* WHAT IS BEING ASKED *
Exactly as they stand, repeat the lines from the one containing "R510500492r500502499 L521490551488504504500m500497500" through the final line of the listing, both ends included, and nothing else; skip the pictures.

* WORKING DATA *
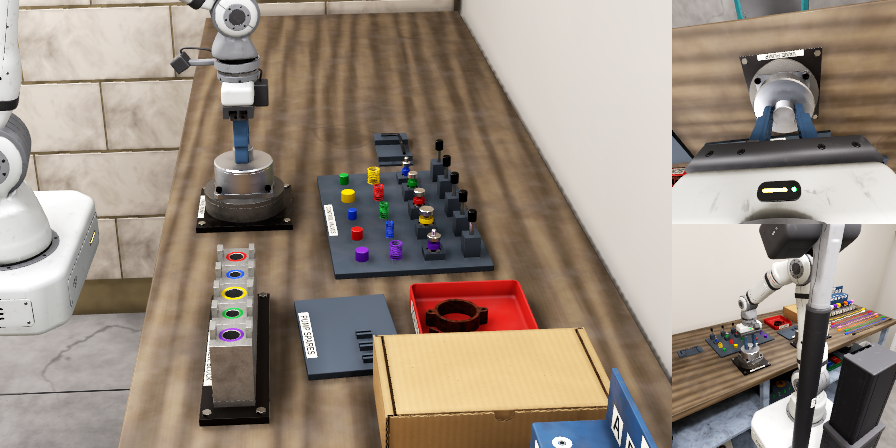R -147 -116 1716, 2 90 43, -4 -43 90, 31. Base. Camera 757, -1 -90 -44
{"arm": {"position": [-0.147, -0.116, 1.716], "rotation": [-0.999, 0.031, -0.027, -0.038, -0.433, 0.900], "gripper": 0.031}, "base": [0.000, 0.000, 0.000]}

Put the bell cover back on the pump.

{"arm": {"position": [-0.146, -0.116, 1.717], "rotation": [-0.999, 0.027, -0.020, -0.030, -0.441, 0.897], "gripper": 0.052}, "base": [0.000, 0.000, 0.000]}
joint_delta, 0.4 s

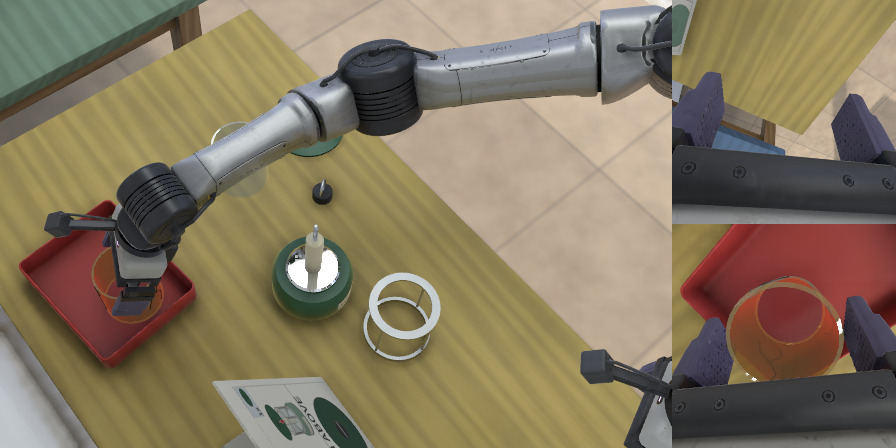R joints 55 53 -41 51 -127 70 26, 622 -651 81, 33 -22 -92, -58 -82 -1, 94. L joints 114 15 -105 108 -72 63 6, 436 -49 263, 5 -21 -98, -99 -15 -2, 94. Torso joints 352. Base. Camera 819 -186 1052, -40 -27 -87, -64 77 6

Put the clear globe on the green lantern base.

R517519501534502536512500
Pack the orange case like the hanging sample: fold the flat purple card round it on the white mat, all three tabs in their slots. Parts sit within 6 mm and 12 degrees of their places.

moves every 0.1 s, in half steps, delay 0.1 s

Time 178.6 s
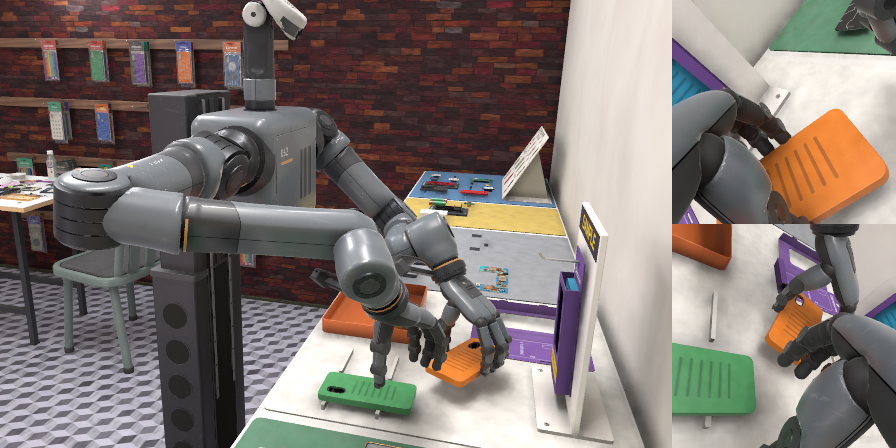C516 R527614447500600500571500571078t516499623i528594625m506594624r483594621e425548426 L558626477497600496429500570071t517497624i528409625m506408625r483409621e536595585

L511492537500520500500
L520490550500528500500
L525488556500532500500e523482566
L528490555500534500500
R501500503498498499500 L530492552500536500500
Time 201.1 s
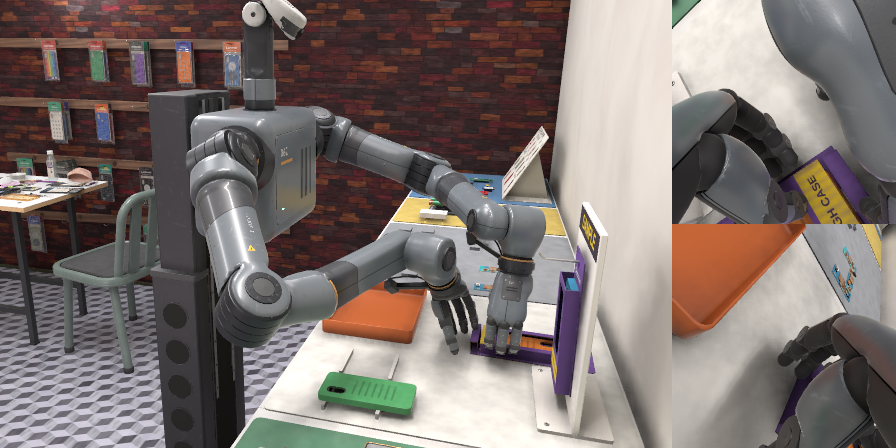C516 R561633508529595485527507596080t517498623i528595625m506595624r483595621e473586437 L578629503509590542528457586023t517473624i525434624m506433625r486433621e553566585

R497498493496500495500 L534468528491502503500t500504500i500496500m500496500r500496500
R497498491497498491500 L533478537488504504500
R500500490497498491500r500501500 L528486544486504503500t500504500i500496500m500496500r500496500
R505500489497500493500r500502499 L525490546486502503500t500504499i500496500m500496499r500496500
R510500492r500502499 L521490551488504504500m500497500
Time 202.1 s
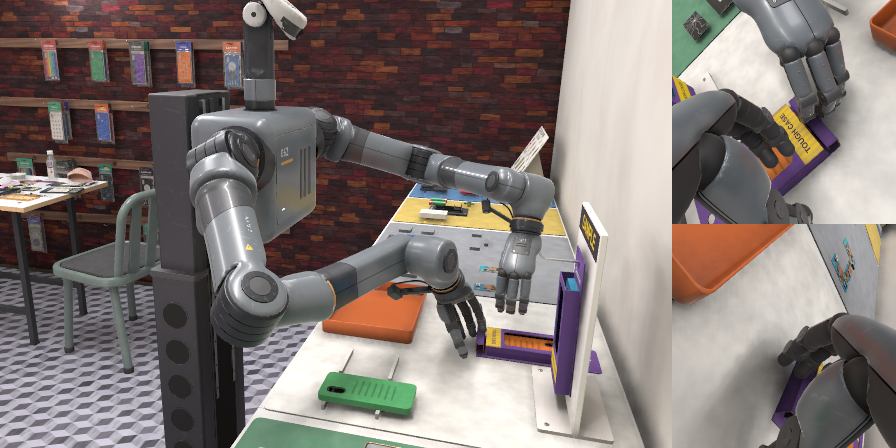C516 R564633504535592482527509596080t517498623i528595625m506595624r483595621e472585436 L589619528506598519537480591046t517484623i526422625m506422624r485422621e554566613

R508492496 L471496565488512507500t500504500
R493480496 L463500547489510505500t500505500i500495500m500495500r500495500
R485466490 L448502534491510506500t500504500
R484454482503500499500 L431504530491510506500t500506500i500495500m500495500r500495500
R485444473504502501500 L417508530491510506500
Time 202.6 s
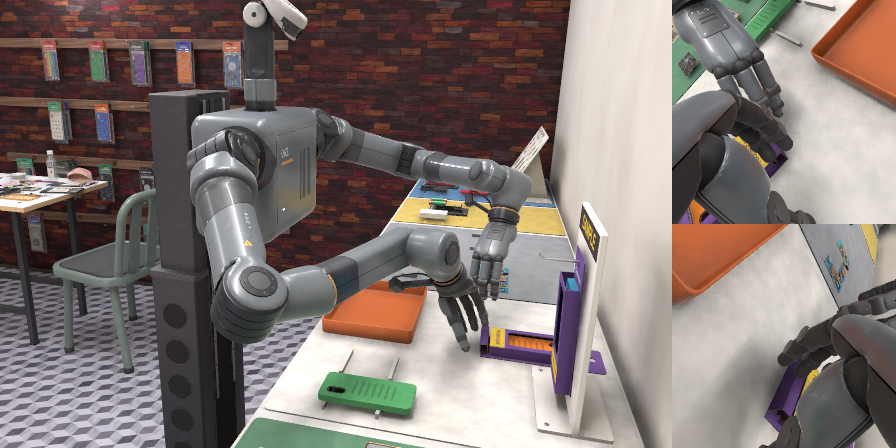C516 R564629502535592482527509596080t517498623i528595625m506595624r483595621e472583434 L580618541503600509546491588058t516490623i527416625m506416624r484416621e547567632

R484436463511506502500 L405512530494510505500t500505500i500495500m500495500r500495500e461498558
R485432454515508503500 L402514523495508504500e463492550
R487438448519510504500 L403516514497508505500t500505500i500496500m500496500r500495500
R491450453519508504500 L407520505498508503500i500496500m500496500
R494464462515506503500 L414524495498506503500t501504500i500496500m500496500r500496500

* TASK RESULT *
R510500492r500502499 L521490551488504504500m500497500
Time 202.1 s
C516 R564633504535592482527509596080t517498623i528595625m506595624r483595621e472585436 L589619528506598519537480591046t517484623i526422625m506422624r485422621e554566613

R508492496 L471496565488512507500t500504500
R493480496 L463500547489510505500t500505500i500495500m500495500r500495500
R485466490 L448502534491510506500t500504500
R484454482503500499500 L431504530491510506500t500506500i500495500m500495500r500495500
R485444473504502501500 L417508530491510506500
Time 202.6 s
C516 R564629502535592482527509596080t517498623i528595625m506595624r483595621e472583434 L580618541503600509546491588058t516490623i527416625m506416624r484416621e547567632

R484436463511506502500 L405512530494510505500t500505500i500495500m500495500r500495500e461498558
R485432454515508503500 L402514523495508504500e463492550
R487438448519510504500 L403516514497508505500t500505500i500496500m500496500r500495500
R491450453519508504500 L407520505498508503500i500496500m500496500
R494464462515506503500 L414524495498506503500t501504500i500496500m500496500r500496500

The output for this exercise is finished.